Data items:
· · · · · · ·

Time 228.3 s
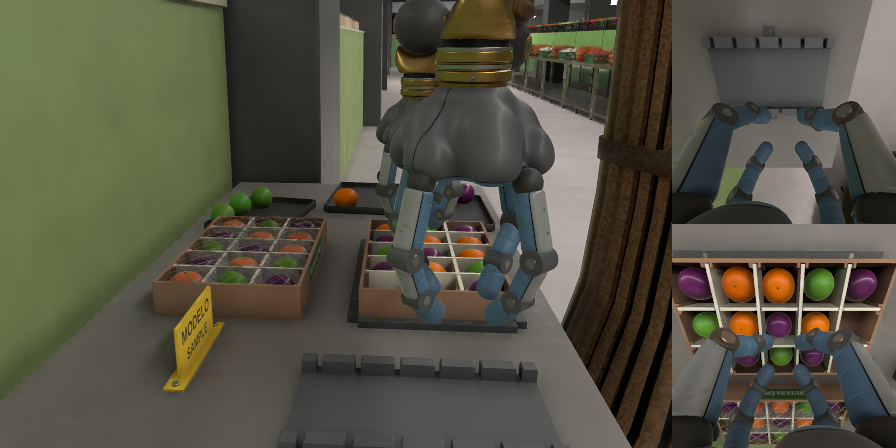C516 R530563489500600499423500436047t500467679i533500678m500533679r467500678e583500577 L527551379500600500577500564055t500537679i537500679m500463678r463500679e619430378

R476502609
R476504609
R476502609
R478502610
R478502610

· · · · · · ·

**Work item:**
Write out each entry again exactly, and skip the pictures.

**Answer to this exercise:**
Time 228.3 s
C516 R530563489500600499423500436047t500467679i533500678m500533679r467500678e583500577 L527551379500600500577500564055t500537679i537500679m500463678r463500679e619430378

R476502609
R476504609
R476502609
R478502610
R478502610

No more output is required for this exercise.